As a remote worker and a Product Manager for an Enterprise Content Reporting application, I’ve learned a few things about the challenges and opportunities of working in a distributed team.
However, rather than focus on the usual issues of communication, culture building and conflict, for this blog I wanted to get a little closer to the runway and talk about some specific issues that we at Gavurin have both grappled with as a team, and worked on together to build solutions for our clients. Here are my 5 everyday challenges of working in a distributed team, broken down into 2 separate blog posts:
I wish you’d told me you were working on that!
If you’re part of a remote team, I’ll wager that you’ve encountered the frustration of realising that a team member has been covering the same ground as you, or perhaps you’ve missed a great opportunity to collaborate with someone because of a lack of clarity and co-ordination between team members.

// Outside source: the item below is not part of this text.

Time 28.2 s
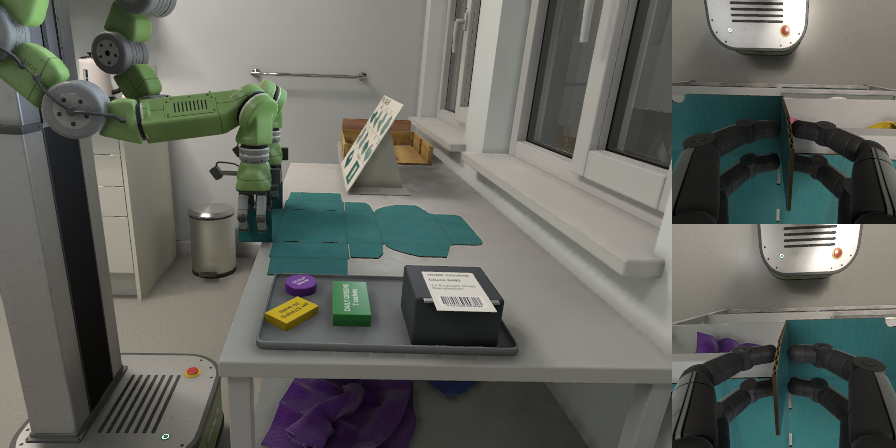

Transparency takes on extra significance when you can’t simply wander over to your colleague’s desk to see what they’re up to, or chat about upcoming deliverables whilst the kettle boils.
At Gavurin, we tackle this by using strict operational meetings throughout every level in the team. Developers and Data Analysts have their ‘stand ups’, our product teams have regular sprint demos and meetings and, as a management team, we also gather at least once a week to take the pulse of the team’s activity as this helps identify how we can support each other to meet the organisation’s goals.

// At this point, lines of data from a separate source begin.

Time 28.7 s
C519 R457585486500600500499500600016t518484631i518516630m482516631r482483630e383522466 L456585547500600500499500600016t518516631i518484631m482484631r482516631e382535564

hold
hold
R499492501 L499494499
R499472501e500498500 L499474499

In PoweredBI, our Enterprise Reporting Platform, any team member can view the content that their fellow analysts and authors are working on. They can even pick it up and use it in their own reports – which helps the whole team focus on delivering their content, and helps encourage cross-pollination across the team.
But I thought you were doing that?
How many hours are lost in your team to unclear expectations? This is a frequent source of misalignment at the best of times but, when you take co-location out of the equation, the situation can get much worse.

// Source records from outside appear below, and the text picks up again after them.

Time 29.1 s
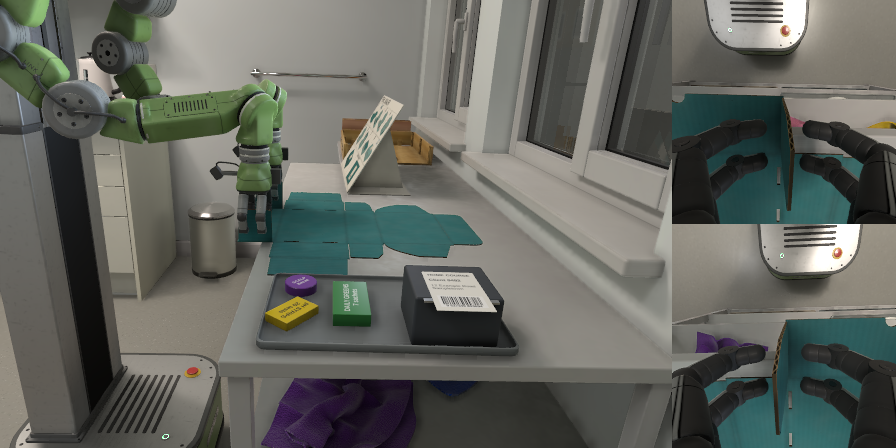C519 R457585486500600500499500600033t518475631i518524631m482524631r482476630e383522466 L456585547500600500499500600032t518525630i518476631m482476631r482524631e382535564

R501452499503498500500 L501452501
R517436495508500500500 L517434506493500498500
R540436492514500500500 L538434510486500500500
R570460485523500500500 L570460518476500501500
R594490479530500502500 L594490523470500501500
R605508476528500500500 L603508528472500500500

Often, there is an aversion to too much process, particularly in small teams, and even more in the technology industry, where books like The Lean Start Up and The Hard Thing About Hard Things have stressed the need for teams to remain agile, lean and responsive to change. However, that doesn’t mean teams shouldn’t plan. It means teams must constantly plan – a task which gets ever more difficult when the team is distributed.
Having crystal clear expectations between team members, enforced by a well-designed process avoids these frustrations. For example, PoweredBI allows teams to configure their custom production process within the app, so team members are always able to answer the key question of “what am I responsible for doing?”